Membahas konstribusi keilmuan alumni luar negeri di Aceh dalam Acehnologi pada prinsipnya adalah berusaha untuk menyambungkan silaturahmi keilmuan antara mereka yang pernah belajar di luar negeri, baik di timur maupun di barat, agar lebih memahami ranah-ranah kehidupan rakyat Aceh secara lebih baik. Saat ini, era keterbukaan telah memberi angin baru bagi siapapun untuk menuntut ilmu dimana pun.
Alumni pendidikan luar negeri memang sangat di minati oleh masyarakat Aceh, terutama timur tengah. Dalam tradisi masyaraka Aceh jika seseorang ingin berangkat keluar negeri tidak sedikit para orang tua akan melakukan syukuran akan keberangkatan anak-anak mereka. Syukuran ini selain sebagai simbol pemberitahuan kepada sanak saudara, juga berfungi sebagai upaya agar putra-putri tersebut selamat sampai tujuan dan bisa kembali lagi kedalam masyarakat. Karena itu, berangkat keluar negeri merupakan simbol yang amat bergengsi bagi masyarakat Aceh.
Pada zaman dulu di Aceh, jika ingin belajar keluar negeri maka para anak muda Aceh akan pergi menuntut ilmu ke Timur tengah, hal ini di karenakan jika mereka berkiprah di dalam masyarakat peran mereka sangat di rasakan karena keluasan dan kualitas ilmu yang mereka dapatkan. Namun jika tradisi belajar ke luar negeri yang non-studi Islam pada zaman dahulu hanya kelompok-kelompok bangsawan atau kaum ningrat saja yang dapat belajar ke kawasan Barat. Jadi wajar, jika dalam tradisi pengiriman di Aceh ke Eropa belum begitu mencuat di kalangan masyarakat Aceh. Akibatnya, peran orang Aceh dalam pentas nasional lebih banyak di perankan oleh para sarjana yang pernah mengenyam pendidikan dayah.

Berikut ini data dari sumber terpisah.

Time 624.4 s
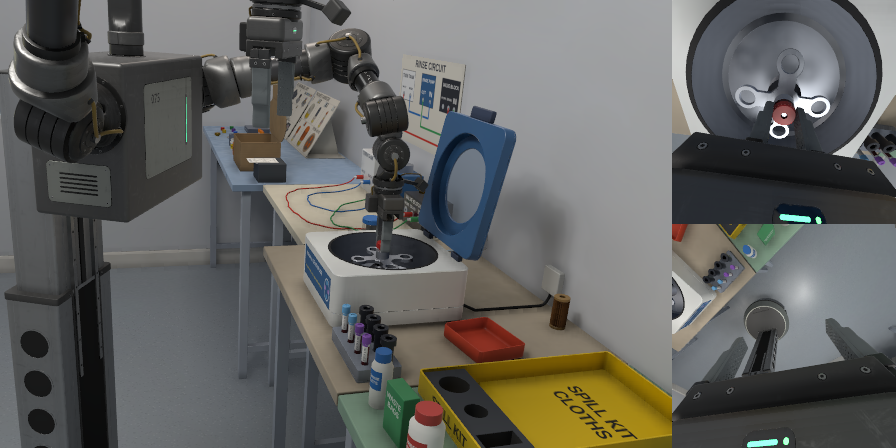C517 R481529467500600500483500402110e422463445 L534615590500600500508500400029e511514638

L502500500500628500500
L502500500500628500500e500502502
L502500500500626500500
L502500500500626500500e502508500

Namun walaupun pendidikan di luar negeri merupakan simbol yang amat bergengsi bagi masyarakat Aceh ternyata ada juga anak-anak Aceh yang tidak mengeyam pendidikan di luar negeri tapi sangat berpengaruh bagi Aceh dan Indonesia. Di antaranya adalah Hasbi Ash-Shiddieqy yang merupakan ulama dari Aceh yang tidak pernah mengeyam pendidikan di luar Aceh namun perannya setara dengan pembaru-pembaru Islam di luar negeri, lalu Aceh juga memiliki Ali Hasjmy sebagai ilmuan serba bisa, namun sama sekali tidak pernah mengenyam pendidikan di luar negeri dan hal serupa juga di alamani oleh Junus Ismail, dimana beliau merupakan salah satu tokoh dan ilmuan Aceh yang tidak pernah mengeyam pendidikan di luar negeri. Harus di akui bahwa pada tahun 1970-an para sarjana yang sangat produktidf di Aceh sama sekali bukanlah Alumni Timur Tengah ataupun Universitas ternama di Eropa atau Amerika Utara, namun karya-karya mereka sering di rujuk oleh para sarjana dalam maupun luar negeri.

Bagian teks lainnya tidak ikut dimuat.